Wrong Creation Date Properties / Dataview lists wrong date

Hi Guys,
I am a super beginner with Dataview and I have searched extensively, but I couldn’t find any solution. I would appreciate any help as it gets very confusing. :pray:

I regularly write video scripts in Obsidian and use a “Creation Date” in my Properties (Property Type “Date”) to tag the date my script was written.

Sometimes I have to modify it to a certain date, depending on the project. Sometimes things got written by hand and I have to choose the right day in tha past. So I have to change the date retrospectively regularly.

Initially, I tried using ‘file.cday’ to list scripts by this property, but it doesn’t align with the creation date added in the properties.
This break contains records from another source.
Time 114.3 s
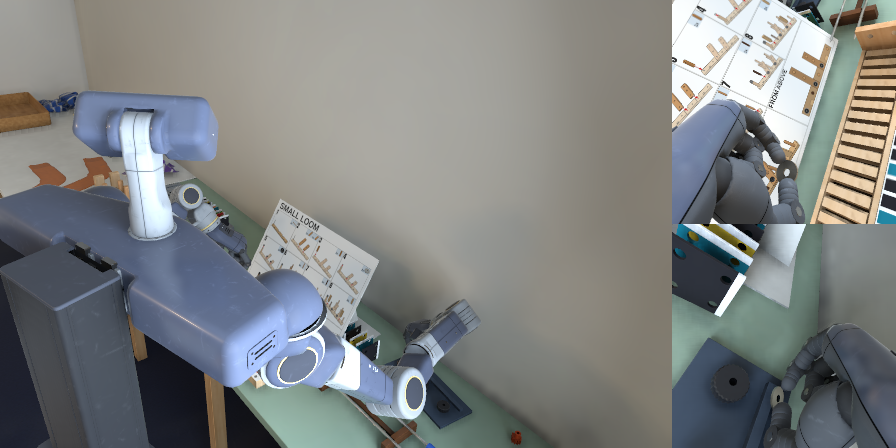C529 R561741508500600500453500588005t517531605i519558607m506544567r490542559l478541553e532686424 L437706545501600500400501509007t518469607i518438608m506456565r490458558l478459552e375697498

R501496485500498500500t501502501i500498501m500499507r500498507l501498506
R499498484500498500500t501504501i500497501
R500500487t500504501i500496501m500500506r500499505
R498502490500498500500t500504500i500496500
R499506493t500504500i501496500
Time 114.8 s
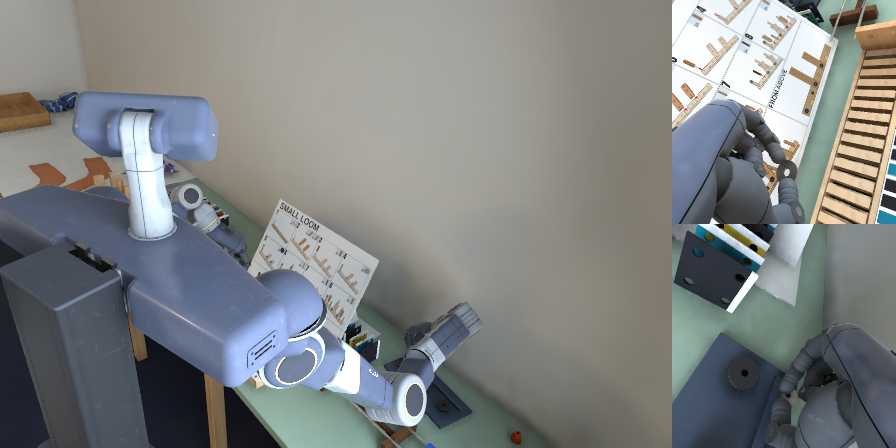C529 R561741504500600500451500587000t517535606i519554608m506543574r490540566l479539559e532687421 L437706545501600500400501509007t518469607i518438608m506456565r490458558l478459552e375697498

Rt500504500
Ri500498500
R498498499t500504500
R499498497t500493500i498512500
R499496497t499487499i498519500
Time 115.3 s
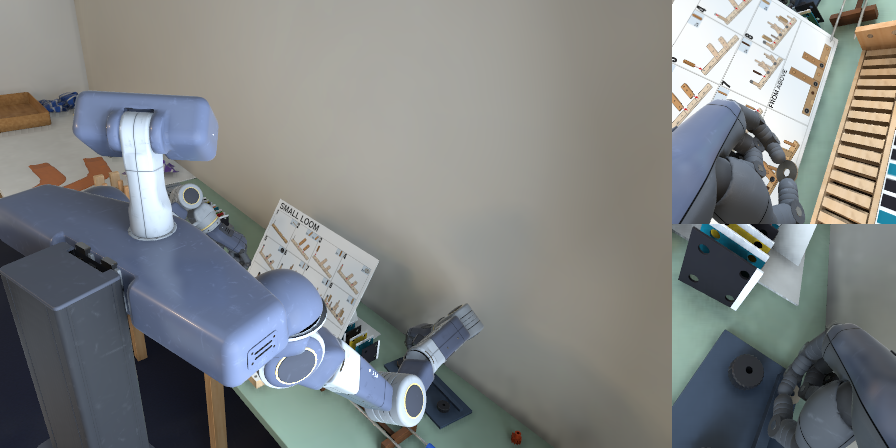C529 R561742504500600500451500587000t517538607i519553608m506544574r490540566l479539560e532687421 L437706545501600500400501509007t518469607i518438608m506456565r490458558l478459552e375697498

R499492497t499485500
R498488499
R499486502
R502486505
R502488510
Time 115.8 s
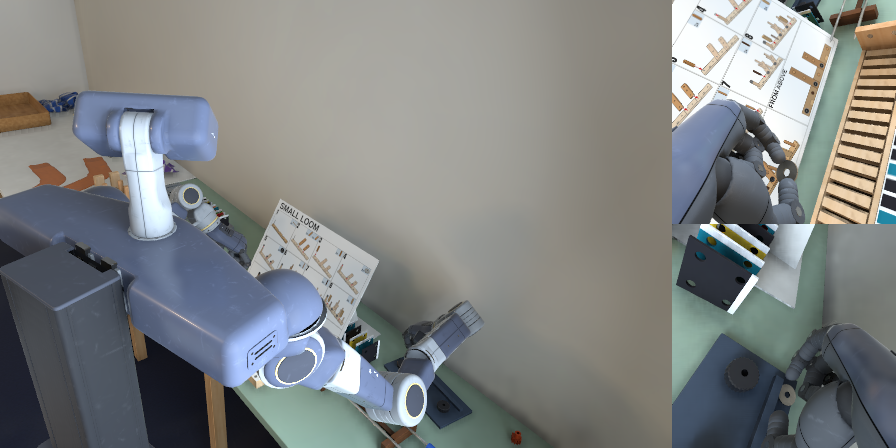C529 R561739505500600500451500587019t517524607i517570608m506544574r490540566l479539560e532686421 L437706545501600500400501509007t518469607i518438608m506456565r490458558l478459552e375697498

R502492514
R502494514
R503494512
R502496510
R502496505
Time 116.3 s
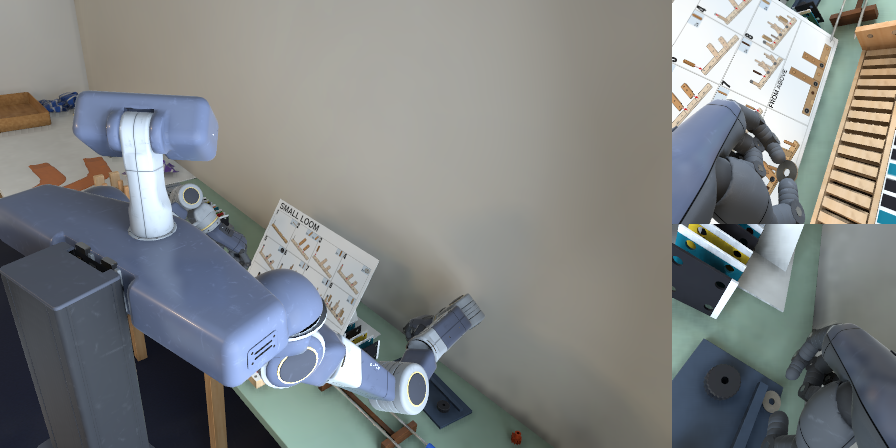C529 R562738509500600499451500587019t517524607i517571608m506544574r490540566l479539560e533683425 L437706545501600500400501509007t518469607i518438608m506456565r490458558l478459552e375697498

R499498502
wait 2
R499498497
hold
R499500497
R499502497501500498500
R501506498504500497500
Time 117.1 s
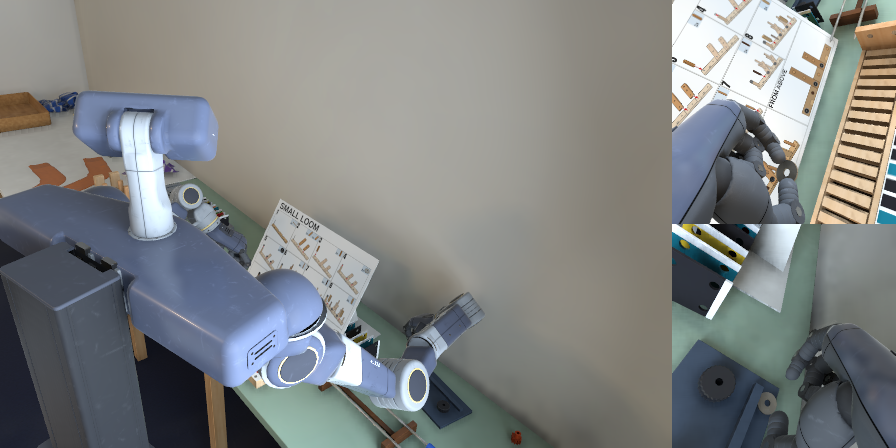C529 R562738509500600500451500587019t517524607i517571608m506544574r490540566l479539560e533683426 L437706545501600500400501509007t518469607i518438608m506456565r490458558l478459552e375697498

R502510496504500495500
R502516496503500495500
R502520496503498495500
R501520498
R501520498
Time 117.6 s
It seems Obsidian pulls the real note creation date.

Right?

So, I’m seeking a solution to list scripts based on my ‘Creation Date’ property.

This is how my note Properties look like:

---
Creation Date: 2024-03-06
Area: "[[%CRAFT]]"
tags:
- craft
 - script/draft
---

and this snippet doesn’t work:

TABLE Creation Date as "Created"
FROM #script/draft and -"03. Resources/templates"
SORT file.ctime DESC

Where am I misinterpreting Dataview and YAML/Properties?

Here some examples how dataview lists the original but not the property date:


Any ideas or recommendations would be highly appreciated.

Thank you.

I think the space between Creation and Date could be the culprit :thinking:

It’s generally not a good idea to use “space separated multi-words” key names :sweat_smile:.
It’s not a bad idea either… but it just adds an unnecessary thin layer of complexity down the line :innocent:.

Instead, one can use Camel Case (creationDate), Pascal Case (CreationDate), Snake case (creation_date), and alike… (avoid using numbers with Kebab Case (creation-date) though … I run into similar issue with that :innocent: ).

Fortunately, Dataview also provides a workaround for this type of use case scenario, as it also stores, within the file object, a Kebab case version of the keys used in Properties… Meaning that your Creation Date key can be used as creation-date within the query :blush: .

Another way to get there would be to use row["Creation Date"] instead of Creation Date as it is.

Here’s a link to the relevant documentation: How do I access fields with spaces in the name? :blush:

So, for your query, this:

```dataview
TABLE creation-date as "Created"
FROM #script/draft and -"03. Resources/templates"
SORT file.ctime DESC
```

or this:

```dataview
TABLE row["Creation Date"] as "Created"
FROM #script/draft and -"03. Resources/templates"
SORT file.ctime DESC
```

Should give you the expected results :blush: .

As for this:

Yes, file.ctime, file.mtime, file.cday, file.mday are all referring to moment the file was created/modified on your system/file explorer which can be unreliable (as it can sometimes, under certain conditions, be overridden AFAIK).

5 Likes

This is so incredibely helpful. Thank you so much!

I didn’t know about the multi name keywords, but I will change it for the future.

Both of your queries worked! :pray:

Thanks again!!

1 Like

My pleasure :smile: !

I’m very glad to know it helped you move forward :grin: !

1 Like

Although the notes done by @Pch regarding how to address field names with spaces in are correct, the sort order of your files and what you display are still two different things in a query like:

```dataview
TABLE row["Creation Date"] as "Created"
FROM #script/draft and -"03. Resources/templates"
SORT file.ctime DESC
```

This will still sort on the file creation time, and display the Creation Date field. As such, you might still run into issues if we these values don’t correspond. So a better query would be to use:

```dataview
TABLE row["Creation Date"] as "Created"
FROM #script/draft and -"03. Resources/templates"
SORT row["Creation Date"] DESC, file.name ASC
```

Or similar variations using the same field for both display and sorting. I’ve also added a secondary sort on the file name, just in case you’ve got multiple files on any given date.